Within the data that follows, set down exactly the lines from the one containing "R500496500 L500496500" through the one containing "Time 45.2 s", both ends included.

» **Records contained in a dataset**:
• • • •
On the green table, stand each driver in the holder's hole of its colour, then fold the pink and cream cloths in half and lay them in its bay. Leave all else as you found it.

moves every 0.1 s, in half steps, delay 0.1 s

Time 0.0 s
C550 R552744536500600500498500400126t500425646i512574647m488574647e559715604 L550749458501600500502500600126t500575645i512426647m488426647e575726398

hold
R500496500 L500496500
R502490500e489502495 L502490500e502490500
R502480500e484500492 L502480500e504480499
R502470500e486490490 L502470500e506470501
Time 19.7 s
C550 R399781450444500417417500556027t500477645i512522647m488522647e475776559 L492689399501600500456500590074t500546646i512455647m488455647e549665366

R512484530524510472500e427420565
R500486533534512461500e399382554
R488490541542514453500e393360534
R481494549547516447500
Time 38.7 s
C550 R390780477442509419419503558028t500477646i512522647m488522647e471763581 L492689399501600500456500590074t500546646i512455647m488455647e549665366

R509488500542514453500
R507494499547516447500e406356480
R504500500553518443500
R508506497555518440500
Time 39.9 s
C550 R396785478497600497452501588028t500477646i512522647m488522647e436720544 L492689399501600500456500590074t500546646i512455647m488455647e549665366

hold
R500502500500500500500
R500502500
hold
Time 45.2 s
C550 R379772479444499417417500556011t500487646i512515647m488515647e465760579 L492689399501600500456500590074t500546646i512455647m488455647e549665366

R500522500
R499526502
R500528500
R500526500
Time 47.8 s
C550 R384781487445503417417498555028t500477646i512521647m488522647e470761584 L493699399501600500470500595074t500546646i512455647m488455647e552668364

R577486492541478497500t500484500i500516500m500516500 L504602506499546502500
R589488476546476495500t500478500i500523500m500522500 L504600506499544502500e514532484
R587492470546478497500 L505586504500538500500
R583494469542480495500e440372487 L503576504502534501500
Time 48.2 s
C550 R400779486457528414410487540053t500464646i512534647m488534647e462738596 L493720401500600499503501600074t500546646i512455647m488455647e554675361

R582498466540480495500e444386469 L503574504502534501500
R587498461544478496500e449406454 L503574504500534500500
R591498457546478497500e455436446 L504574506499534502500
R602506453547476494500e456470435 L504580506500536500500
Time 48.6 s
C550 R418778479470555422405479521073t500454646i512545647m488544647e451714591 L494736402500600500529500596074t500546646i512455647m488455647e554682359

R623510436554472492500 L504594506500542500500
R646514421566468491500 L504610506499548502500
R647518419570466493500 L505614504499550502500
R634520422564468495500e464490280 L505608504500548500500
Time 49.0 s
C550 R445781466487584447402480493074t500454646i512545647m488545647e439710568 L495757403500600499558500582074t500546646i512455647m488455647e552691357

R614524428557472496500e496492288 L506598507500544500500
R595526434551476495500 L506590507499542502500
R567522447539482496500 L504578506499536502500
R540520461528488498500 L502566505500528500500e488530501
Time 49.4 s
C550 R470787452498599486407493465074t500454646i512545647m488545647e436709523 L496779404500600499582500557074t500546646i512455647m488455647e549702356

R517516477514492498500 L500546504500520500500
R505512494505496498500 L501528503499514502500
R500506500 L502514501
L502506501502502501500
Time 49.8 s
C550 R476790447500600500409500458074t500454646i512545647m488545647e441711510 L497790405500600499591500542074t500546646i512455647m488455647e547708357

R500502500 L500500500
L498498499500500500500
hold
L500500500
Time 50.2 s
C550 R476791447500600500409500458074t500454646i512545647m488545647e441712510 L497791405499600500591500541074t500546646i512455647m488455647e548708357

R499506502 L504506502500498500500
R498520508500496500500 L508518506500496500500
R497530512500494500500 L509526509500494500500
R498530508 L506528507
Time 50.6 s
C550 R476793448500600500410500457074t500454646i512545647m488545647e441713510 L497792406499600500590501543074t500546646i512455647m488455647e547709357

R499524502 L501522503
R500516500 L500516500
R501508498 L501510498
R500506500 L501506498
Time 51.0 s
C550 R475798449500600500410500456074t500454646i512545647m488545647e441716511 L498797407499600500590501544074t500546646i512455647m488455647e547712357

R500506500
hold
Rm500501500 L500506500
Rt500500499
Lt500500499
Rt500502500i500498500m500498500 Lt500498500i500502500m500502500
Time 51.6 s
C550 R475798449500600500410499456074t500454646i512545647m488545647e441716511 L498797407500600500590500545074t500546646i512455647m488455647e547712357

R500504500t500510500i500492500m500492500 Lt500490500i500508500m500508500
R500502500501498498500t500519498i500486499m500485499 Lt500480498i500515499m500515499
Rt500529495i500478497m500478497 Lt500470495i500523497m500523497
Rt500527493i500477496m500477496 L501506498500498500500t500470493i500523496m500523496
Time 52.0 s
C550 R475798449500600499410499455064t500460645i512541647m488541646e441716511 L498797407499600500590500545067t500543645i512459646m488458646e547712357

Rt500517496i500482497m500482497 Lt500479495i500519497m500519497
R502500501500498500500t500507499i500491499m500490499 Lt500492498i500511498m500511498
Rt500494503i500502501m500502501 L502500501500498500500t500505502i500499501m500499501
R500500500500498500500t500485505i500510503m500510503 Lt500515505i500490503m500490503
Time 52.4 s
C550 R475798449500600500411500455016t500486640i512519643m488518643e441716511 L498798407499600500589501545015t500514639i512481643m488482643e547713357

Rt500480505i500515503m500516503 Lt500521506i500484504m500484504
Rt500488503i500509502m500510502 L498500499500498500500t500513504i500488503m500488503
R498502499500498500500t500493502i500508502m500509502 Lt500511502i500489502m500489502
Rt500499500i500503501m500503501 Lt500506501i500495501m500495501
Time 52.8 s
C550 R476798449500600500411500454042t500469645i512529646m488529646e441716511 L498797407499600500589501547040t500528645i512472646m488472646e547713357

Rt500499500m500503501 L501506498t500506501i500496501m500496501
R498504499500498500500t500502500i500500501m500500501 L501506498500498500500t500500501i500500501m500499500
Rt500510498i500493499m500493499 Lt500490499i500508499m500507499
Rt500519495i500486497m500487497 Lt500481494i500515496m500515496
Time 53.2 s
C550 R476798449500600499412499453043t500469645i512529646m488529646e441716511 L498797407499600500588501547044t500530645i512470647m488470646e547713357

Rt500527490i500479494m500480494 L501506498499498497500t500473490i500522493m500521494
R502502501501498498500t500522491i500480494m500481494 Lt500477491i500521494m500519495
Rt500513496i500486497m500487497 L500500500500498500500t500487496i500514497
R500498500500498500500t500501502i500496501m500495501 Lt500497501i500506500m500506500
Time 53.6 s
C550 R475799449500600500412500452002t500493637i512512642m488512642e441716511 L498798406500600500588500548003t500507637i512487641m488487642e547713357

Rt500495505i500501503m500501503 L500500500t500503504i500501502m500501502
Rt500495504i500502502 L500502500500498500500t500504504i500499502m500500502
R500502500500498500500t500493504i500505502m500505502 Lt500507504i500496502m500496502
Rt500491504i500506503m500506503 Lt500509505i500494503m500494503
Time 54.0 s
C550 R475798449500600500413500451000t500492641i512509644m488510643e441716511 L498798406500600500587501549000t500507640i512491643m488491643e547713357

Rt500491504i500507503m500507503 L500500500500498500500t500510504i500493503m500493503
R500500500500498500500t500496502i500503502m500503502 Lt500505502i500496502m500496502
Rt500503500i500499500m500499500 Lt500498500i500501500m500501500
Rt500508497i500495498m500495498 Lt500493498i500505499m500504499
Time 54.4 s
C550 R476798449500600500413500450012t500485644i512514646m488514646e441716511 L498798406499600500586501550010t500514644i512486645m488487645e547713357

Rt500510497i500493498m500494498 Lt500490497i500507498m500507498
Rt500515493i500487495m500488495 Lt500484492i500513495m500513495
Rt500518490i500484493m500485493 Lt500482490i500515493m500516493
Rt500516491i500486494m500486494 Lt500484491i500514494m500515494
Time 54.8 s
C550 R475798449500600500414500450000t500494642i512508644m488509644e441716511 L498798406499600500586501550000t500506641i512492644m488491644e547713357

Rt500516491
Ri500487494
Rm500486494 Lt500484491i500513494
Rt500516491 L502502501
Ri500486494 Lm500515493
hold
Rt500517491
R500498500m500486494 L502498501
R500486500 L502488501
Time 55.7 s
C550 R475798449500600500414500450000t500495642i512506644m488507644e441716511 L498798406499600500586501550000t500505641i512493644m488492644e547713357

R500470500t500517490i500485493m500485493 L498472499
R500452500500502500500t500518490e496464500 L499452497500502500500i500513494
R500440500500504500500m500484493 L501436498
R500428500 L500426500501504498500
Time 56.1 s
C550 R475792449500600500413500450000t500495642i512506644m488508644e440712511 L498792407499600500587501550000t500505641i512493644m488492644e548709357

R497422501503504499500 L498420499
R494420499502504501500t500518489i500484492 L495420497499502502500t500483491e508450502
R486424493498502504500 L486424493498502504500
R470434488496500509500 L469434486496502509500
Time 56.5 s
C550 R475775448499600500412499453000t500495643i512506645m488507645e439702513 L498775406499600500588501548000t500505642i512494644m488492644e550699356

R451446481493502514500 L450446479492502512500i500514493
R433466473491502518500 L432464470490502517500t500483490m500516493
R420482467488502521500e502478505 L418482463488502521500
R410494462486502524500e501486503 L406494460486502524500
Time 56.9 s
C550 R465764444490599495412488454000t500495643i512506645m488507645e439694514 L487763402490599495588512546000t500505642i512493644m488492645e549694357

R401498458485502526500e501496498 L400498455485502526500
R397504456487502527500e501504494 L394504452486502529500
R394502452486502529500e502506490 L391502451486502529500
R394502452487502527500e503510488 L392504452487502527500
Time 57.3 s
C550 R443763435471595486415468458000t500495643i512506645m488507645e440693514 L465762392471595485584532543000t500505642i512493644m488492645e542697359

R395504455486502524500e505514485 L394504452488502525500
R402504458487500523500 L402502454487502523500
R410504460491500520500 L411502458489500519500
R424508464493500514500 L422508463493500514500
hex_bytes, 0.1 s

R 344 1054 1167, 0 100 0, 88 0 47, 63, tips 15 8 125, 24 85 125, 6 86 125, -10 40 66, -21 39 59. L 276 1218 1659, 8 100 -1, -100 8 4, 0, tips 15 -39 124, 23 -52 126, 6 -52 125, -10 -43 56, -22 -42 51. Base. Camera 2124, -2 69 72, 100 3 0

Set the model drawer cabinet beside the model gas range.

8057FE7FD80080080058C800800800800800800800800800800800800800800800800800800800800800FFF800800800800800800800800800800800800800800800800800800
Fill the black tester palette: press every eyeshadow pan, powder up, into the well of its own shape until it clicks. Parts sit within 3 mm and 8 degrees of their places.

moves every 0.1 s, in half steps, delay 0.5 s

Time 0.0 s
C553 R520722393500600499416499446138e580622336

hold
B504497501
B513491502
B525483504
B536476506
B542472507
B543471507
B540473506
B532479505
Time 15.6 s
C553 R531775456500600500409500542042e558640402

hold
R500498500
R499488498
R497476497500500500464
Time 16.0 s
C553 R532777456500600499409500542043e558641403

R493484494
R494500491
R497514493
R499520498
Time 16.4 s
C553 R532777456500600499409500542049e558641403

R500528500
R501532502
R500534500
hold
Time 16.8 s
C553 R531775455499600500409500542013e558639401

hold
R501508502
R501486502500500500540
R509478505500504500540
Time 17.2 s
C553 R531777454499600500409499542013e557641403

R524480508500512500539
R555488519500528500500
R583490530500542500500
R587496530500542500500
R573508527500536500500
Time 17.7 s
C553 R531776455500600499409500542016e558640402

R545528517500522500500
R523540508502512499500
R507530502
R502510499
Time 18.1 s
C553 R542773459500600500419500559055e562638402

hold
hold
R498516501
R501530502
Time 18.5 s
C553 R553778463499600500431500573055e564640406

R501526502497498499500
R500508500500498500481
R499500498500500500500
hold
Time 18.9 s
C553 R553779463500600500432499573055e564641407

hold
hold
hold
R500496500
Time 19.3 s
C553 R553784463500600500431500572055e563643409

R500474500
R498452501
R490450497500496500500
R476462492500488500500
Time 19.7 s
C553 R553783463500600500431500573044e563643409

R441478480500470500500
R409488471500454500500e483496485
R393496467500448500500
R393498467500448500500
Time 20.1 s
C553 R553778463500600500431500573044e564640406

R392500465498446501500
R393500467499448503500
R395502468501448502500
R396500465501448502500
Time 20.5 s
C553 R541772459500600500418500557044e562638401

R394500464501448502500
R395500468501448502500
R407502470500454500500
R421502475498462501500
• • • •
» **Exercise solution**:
R500496500 L500496500
R502490500e489502495 L502490500e502490500
R502480500e484500492 L502480500e504480499
R502470500e486490490 L502470500e506470501
Time 19.7 s
C550 R399781450444500417417500556027t500477645i512522647m488522647e475776559 L492689399501600500456500590074t500546646i512455647m488455647e549665366

R512484530524510472500e427420565
R500486533534512461500e399382554
R488490541542514453500e393360534
R481494549547516447500
Time 38.7 s
C550 R390780477442509419419503558028t500477646i512522647m488522647e471763581 L492689399501600500456500590074t500546646i512455647m488455647e549665366

R509488500542514453500
R507494499547516447500e406356480
R504500500553518443500
R508506497555518440500
Time 39.9 s
C550 R396785478497600497452501588028t500477646i512522647m488522647e436720544 L492689399501600500456500590074t500546646i512455647m488455647e549665366

hold
R500502500500500500500
R500502500
hold
Time 45.2 s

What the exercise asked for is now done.